4 boneless, skinless chicken breast pieces (3 whole
breasts), about 11/2 pounds
4 thick slices ripe tomato
Salt and freshly ground black pepper
12 fresh tarragon leaves or about 1/2 teaspoon dried
tarragon, or use basil, chervil, or dill
About 2 tablespoons extra virgin olive oil
Freshly squeezed lime juice
MAKES: 4 servings
TIME: 1 hour
- Heat the oven to 450 F. Tear off two 1-foot-square pieces of aluminum foil and put one on top of the other (the more traditional parchment paper is, of course, also acceptable). Put a chicken cutlet on the foil; top with a slice of a tomato, sprinkle with salt, pepper, and tarragon, and add a drizzle of oil and lime juice. Seal the package and repeat the process. Alternatively, layer all the ingredients neatly in a Dutch oven or covered baking dish. (At this point, you may refrigerate the packages or dish for up to 4 hours before proceeding.)
- Put the packages in a large baking dish and bake for about 20 minutes; the chicken will be white and tender when finished.

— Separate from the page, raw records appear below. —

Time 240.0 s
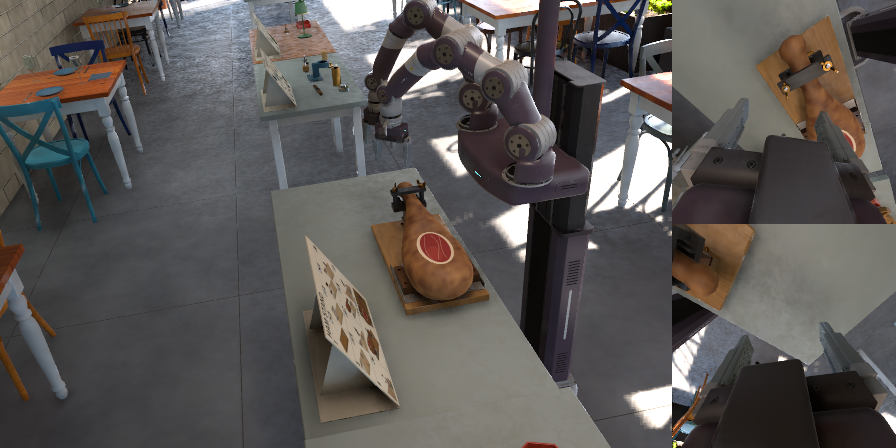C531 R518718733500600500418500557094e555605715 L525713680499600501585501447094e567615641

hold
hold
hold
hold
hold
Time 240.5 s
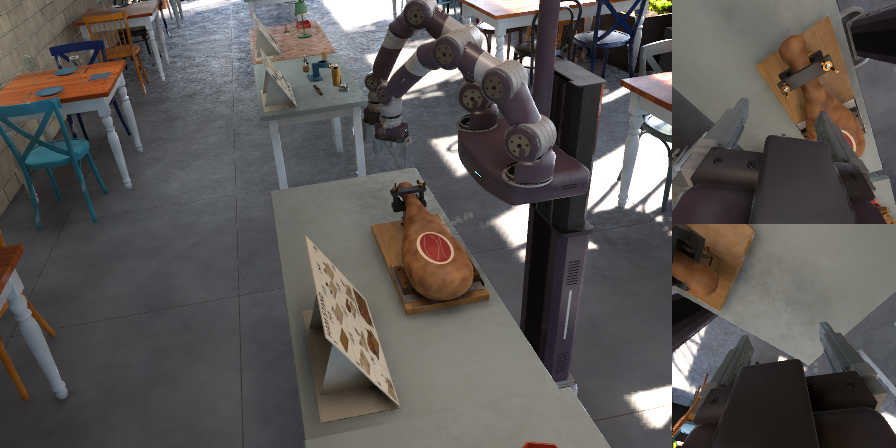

If you’re cooking in a baking dish, check after 15 minutes. Serve closed packages, allowing each diner to open his or her own at the table.
- Chicken Cutlets with Broccoli and Sun-Dried Tomatoes in
Packages.
- Substitute a small piece of oil-cured sundried tomato and 2 or 3 small broccoli florets for the ripe tomato. Use marjoram, thyme, or oregano for the herb and substitute freshly squeezed lemon juice for lime juice.
- Chicken Cutlets with Grated Vegetables in Packages.
- Mix together about 1/2 cup each (3 cups total) of mixed grated vegetables, such as carrots, zucchini or summer squash, onion, potatoes, turnips, sweet potatoes, or winter squash and use this as the first layer. Use the tomato if in season. Sprinkle a few drops of balsamic or other vinegar over the top; omit the lime juice.